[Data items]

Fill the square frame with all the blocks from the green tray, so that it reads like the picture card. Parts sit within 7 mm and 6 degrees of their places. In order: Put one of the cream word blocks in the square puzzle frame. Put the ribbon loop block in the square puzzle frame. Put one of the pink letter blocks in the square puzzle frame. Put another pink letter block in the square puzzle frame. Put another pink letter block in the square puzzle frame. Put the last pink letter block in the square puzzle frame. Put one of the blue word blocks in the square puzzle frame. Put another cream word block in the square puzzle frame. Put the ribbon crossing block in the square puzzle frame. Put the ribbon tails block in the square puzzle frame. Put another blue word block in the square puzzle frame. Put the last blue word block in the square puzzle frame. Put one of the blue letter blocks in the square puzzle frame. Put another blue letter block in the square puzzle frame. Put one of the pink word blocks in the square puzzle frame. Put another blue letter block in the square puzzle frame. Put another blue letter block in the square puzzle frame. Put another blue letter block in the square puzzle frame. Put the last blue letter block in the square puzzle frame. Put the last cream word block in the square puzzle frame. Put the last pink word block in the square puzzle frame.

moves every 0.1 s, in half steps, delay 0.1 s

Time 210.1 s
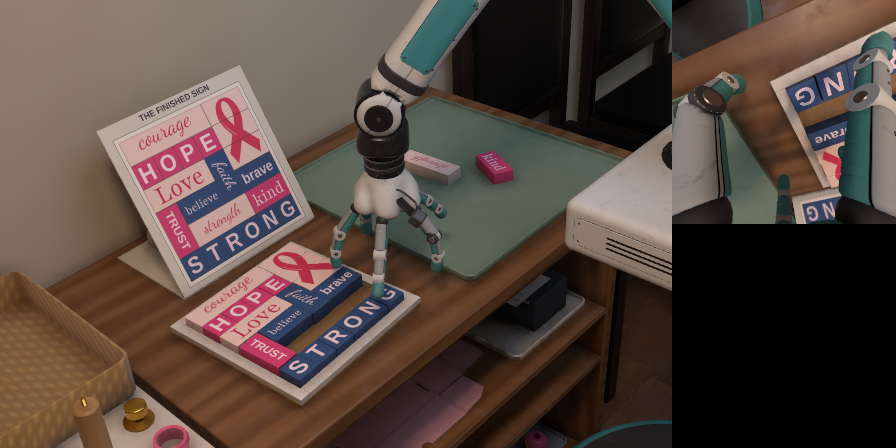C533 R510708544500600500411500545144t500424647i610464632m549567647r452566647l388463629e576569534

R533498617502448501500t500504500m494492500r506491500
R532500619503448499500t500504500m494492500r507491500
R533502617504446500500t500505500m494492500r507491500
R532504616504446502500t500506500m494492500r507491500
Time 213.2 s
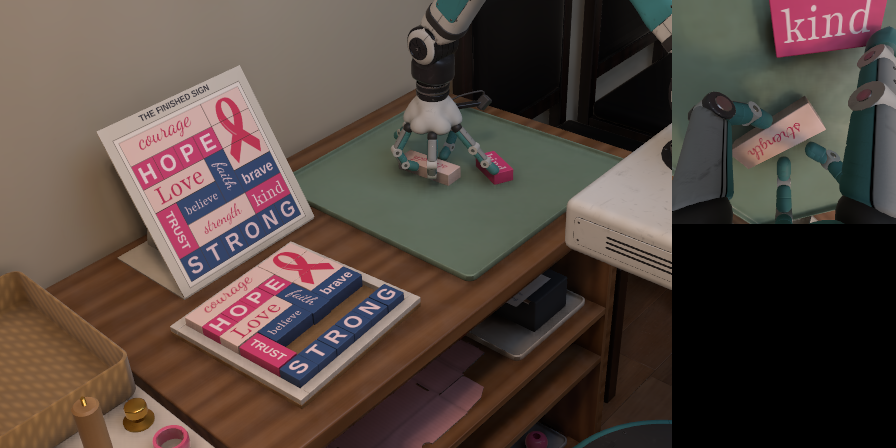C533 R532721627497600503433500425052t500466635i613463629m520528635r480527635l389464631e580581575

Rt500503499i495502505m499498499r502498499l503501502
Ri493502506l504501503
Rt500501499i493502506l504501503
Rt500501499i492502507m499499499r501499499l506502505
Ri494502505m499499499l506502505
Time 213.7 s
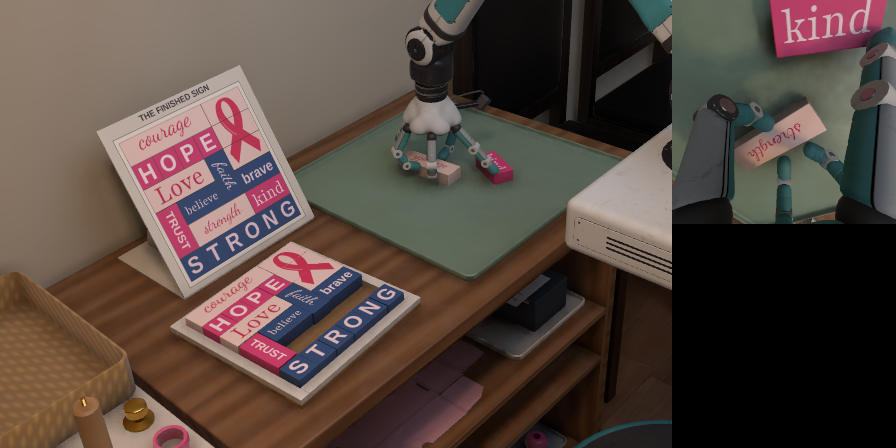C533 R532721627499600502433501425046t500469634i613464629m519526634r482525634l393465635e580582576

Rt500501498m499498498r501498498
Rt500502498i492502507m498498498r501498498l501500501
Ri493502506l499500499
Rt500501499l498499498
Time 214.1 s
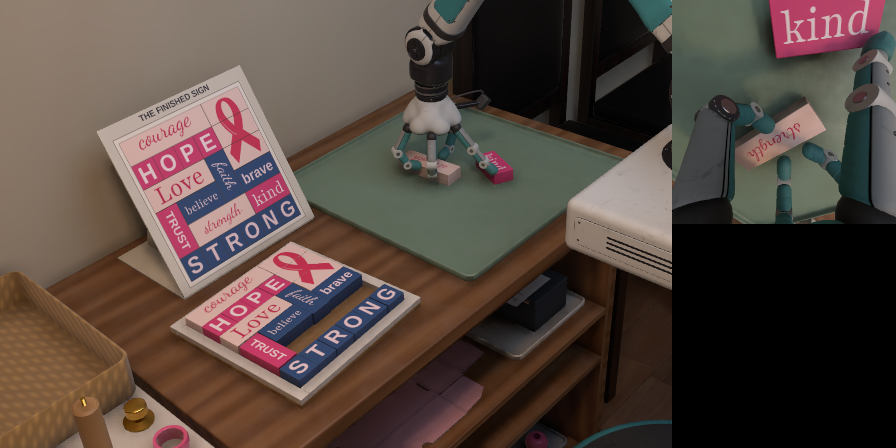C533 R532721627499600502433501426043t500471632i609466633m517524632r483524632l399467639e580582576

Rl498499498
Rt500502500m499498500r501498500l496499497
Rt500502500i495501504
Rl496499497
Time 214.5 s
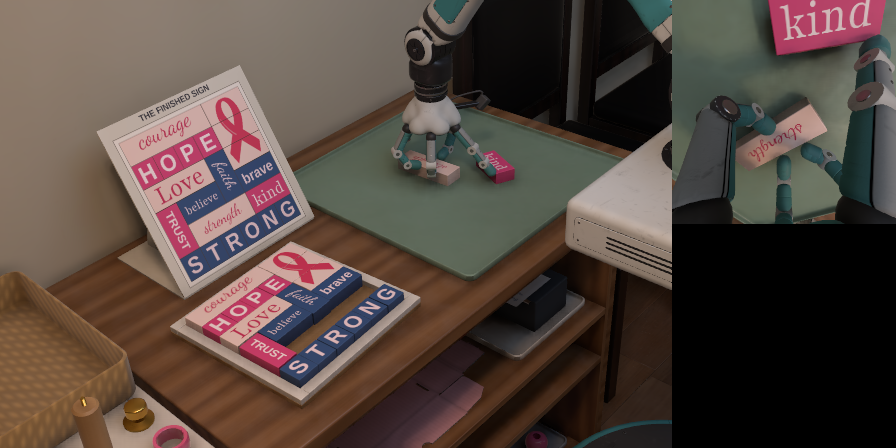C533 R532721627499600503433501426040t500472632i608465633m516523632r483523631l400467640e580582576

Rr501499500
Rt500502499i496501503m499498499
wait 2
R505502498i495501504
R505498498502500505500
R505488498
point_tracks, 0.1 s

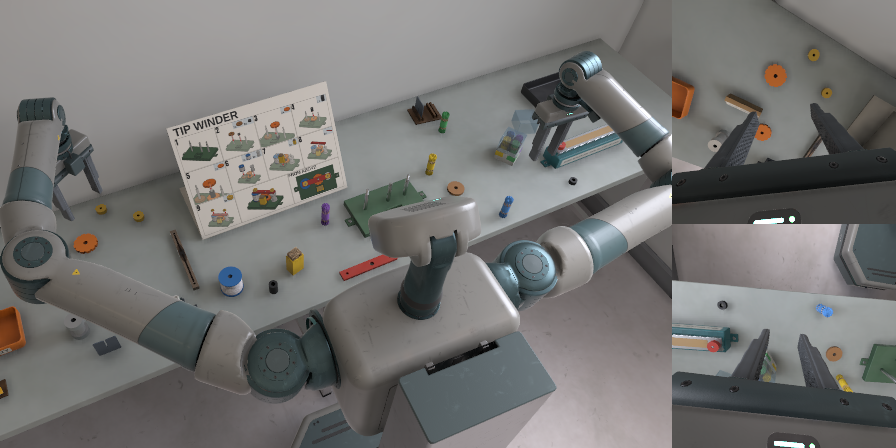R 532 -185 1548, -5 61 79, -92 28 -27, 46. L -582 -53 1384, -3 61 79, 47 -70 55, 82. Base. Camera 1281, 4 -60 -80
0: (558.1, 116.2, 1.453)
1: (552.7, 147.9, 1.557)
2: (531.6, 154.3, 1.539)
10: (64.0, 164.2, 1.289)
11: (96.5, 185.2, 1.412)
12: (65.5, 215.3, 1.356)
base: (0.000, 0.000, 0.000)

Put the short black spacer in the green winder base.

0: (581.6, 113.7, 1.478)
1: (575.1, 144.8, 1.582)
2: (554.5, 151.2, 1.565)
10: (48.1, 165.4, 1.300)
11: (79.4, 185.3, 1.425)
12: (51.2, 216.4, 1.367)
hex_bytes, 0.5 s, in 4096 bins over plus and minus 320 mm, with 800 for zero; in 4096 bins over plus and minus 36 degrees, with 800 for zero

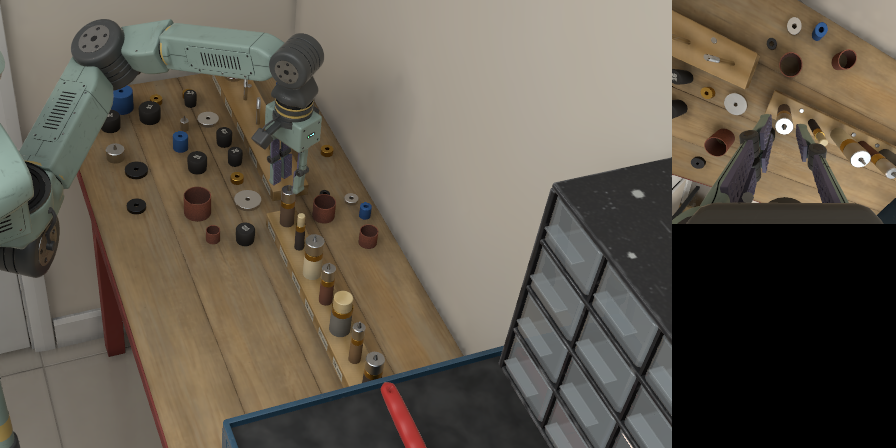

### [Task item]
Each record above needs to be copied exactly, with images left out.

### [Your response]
Fill the square frame with all the blocks from the green tray, so that it reads like the picture card. Parts sit within 7 mm and 6 degrees of their places. In order: Put one of the cream word blocks in the square puzzle frame. Put the ribbon loop block in the square puzzle frame. Put one of the pink letter blocks in the square puzzle frame. Put another pink letter block in the square puzzle frame. Put another pink letter block in the square puzzle frame. Put the last pink letter block in the square puzzle frame. Put one of the blue word blocks in the square puzzle frame. Put another cream word block in the square puzzle frame. Put the ribbon crossing block in the square puzzle frame. Put the ribbon tails block in the square puzzle frame. Put another blue word block in the square puzzle frame. Put the last blue word block in the square puzzle frame. Put one of the blue letter blocks in the square puzzle frame. Put another blue letter block in the square puzzle frame. Put one of the pink word blocks in the square puzzle frame. Put another blue letter block in the square puzzle frame. Put another blue letter block in the square puzzle frame. Put another blue letter block in the square puzzle frame. Put the last blue letter block in the square puzzle frame. Put the last cream word block in the square puzzle frame. Put the last pink word block in the square puzzle frame.

moves every 0.1 s, in half steps, delay 0.1 s

Time 210.1 s
C533 R510708544500600500411500545144t500424647i610464632m549567647r452566647l388463629e576569534

R533498617502448501500t500504500m494492500r506491500
R532500619503448499500t500504500m494492500r507491500
R533502617504446500500t500505500m494492500r507491500
R532504616504446502500t500506500m494492500r507491500
Time 213.2 s
C533 R532721627497600503433500425052t500466635i613463629m520528635r480527635l389464631e580581575

Rt500503499i495502505m499498499r502498499l503501502
Ri493502506l504501503
Rt500501499i493502506l504501503
Rt500501499i492502507m499499499r501499499l506502505
Ri494502505m499499499l506502505
Time 213.7 s
C533 R532721627499600502433501425046t500469634i613464629m519526634r482525634l393465635e580582576

Rt500501498m499498498r501498498
Rt500502498i492502507m498498498r501498498l501500501
Ri493502506l499500499
Rt500501499l498499498
Time 214.1 s
C533 R532721627499600502433501426043t500471632i609466633m517524632r483524632l399467639e580582576

Rl498499498
Rt500502500m499498500r501498500l496499497
Rt500502500i495501504
Rl496499497
Time 214.5 s
C533 R532721627499600503433501426040t500472632i608465633m516523632r483523631l400467640e580582576

Rr501499500
Rt500502499i496501503m499498499
wait 2
R505502498i495501504
R505498498502500505500
R505488498
point_tracks, 0.1 s

R 532 -185 1548, -5 61 79, -92 28 -27, 46. L -582 -53 1384, -3 61 79, 47 -70 55, 82. Base. Camera 1281, 4 -60 -80
0: (558.1, 116.2, 1.453)
1: (552.7, 147.9, 1.557)
2: (531.6, 154.3, 1.539)
10: (64.0, 164.2, 1.289)
11: (96.5, 185.2, 1.412)
12: (65.5, 215.3, 1.356)
base: (0.000, 0.000, 0.000)

Put the short black spacer in the green winder base.

0: (581.6, 113.7, 1.478)
1: (575.1, 144.8, 1.582)
2: (554.5, 151.2, 1.565)
10: (48.1, 165.4, 1.300)
11: (79.4, 185.3, 1.425)
12: (51.2, 216.4, 1.367)
hex_bytes, 0.5 s, in 4096 bins over plus and minus 320 mm, with 800 for zero; in 4096 bins over plus and minus 36 degrees, with 800 for zero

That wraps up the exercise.